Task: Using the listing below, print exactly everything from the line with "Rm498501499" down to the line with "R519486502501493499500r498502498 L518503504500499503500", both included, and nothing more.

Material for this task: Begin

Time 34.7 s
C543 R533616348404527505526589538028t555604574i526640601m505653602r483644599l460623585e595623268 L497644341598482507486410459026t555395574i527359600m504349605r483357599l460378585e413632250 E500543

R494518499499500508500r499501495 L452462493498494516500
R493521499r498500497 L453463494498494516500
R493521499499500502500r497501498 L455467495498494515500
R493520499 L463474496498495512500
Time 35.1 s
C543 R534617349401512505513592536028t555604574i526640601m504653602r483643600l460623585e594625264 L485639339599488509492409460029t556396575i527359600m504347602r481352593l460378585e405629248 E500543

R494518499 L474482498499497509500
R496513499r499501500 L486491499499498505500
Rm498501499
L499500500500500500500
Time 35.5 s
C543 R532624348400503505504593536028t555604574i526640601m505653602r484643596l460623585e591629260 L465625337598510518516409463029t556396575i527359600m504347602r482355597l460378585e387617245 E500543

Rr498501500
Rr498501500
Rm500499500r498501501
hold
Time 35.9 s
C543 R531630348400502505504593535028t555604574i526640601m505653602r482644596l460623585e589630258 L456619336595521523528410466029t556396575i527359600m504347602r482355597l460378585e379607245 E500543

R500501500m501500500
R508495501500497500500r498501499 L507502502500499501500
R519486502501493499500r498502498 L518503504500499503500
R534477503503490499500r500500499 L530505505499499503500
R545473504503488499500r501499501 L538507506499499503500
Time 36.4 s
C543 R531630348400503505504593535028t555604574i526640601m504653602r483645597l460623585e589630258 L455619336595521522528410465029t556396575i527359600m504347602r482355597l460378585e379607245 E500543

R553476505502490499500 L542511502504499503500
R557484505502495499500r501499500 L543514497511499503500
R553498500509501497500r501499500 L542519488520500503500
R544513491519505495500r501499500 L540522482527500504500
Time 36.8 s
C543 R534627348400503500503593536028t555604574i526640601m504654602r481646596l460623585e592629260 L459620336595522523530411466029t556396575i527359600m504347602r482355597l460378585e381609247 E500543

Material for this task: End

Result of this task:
Rm498501499
L499500500500500500500
Time 35.5 s
C543 R532624348400503505504593536028t555604574i526640601m505653602r484643596l460623585e591629260 L465625337598510518516409463029t556396575i527359600m504347602r482355597l460378585e387617245 E500543

Rr498501500
Rr498501500
Rm500499500r498501501
hold
Time 35.9 s
C543 R531630348400502505504593535028t555604574i526640601m505653602r482644596l460623585e589630258 L456619336595521523528410466029t556396575i527359600m504347602r482355597l460378585e379607245 E500543

R500501500m501500500
R508495501500497500500r498501499 L507502502500499501500
R519486502501493499500r498502498 L518503504500499503500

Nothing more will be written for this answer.